We were from the diaspora.  Gringos with family ties to towns bearing Taino names. Yabucoa, Cayey, Humacao, Arecibo, Guayama. We were colonizer-cursed. Our true names replaced - Sanchez, Torres, García, Colondres, more lies, hidden beneath beautiful black and bronzed faces and bodies. A lost tribe of glorious brothers and sisters called to take back everything stolen from them, starting with our enchanted island of Borinquen. We were chosen.

When did I first hear the call? A dream.

 

Before I know it, the rock is leaving my hand and landing forcefully on the left side of the policeman’s head. The impact brings him to his knees and he drops the gun. “Run for your life!” I yell to Eugenio and that’s exactly what he does. Word on the street is that justice is defined by impartiality and objectivity in a rigged system of definitions so I sprint toward the officer and kick his gun as hard as I can and watch it disappear into a storm drain opening, I bellow a great big laugh then run down 19th make a right on Bryant and keep on going until my lungs burn.  Once safe I text Eugenio to make sure he’s okay and I can’t stop grinning. I see it all like a spectral projection of past and future and death assured, and I think not today you evil motherfucker. And then it dawns on me he didn’t see my face and I’m bent over, consumed in giddiness. I’m an anonymous avenger! I want my cape to be purple. Earth, Wind and Fire’s Fantasy is blaring through the clouds.

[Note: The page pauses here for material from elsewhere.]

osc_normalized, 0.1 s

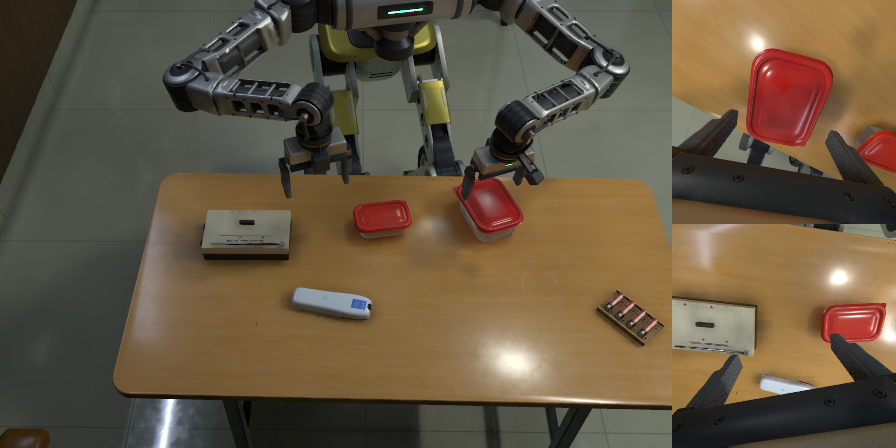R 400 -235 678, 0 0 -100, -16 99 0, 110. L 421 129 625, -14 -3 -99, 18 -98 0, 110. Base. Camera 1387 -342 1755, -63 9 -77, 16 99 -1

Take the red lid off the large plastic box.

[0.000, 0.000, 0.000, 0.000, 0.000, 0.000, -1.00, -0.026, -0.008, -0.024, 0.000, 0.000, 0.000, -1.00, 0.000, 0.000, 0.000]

         Eugenio is dead. Whatever the headlines, another unarmed, unwhite man is dead, and damn it if he doesn’t look like me! Again! He’s shown in a picture taken for his yearbook: toothless smile, eyes already suspicious of it all yet, gleaming with the fire and promise within, collared shirt bought at Ross, his tio’s tie and a maroon velvet jacket his mom found on the sales rack at Urban Outfitters after asking Omar at the corner grocery to please wait until next month for what she owed. His name is Eugenio, born of a certain hue broke and betrayed, marked before being. America is like heaven, except when you’re being shot, caged, beaten, berated, belittled, blamed, and bullied.

Some cops really do enjoy hurting black and brown folk—but if you ask, who could possibly enjoy doing something like that, you are asking the wrong question. I think of myself an idealistic pragmatist, a patriot, except when grandma asks whether I’m Puerto Rican or American, then of course I say “Boriqua hasta la muerte, abuela!” with my clenched fist in the air. (She doesn’t quite get the concept that Puerto Ricans are American citizens). Isn’t it about power? Eugenio was always better than me at standing up to racists.

The U.S. is an unmovable object being slammed by the unstoppable forces of change, evolution and good ‘ol cosmic karma and I am a law abiding minority—except for in my soul, right in the center of my essence, is a bit of reckoning, recklessness, a patient knowing. Another bullet off his shoulder, another in his chest. Then he’s drifting away, (Papi;Eugenio) his life draining out before him as he disappears, forsaken. Another day in America. The dream, the experiment, the melting pot of humanity simmering under the violent flames of isms —it burns to touch, to taste. I emerge from my hiding place. Swish, go my Nikes on the puddled pavement. “Hasta la victoria, siempre!!!!” I shout. Hate is a bullet in my belly.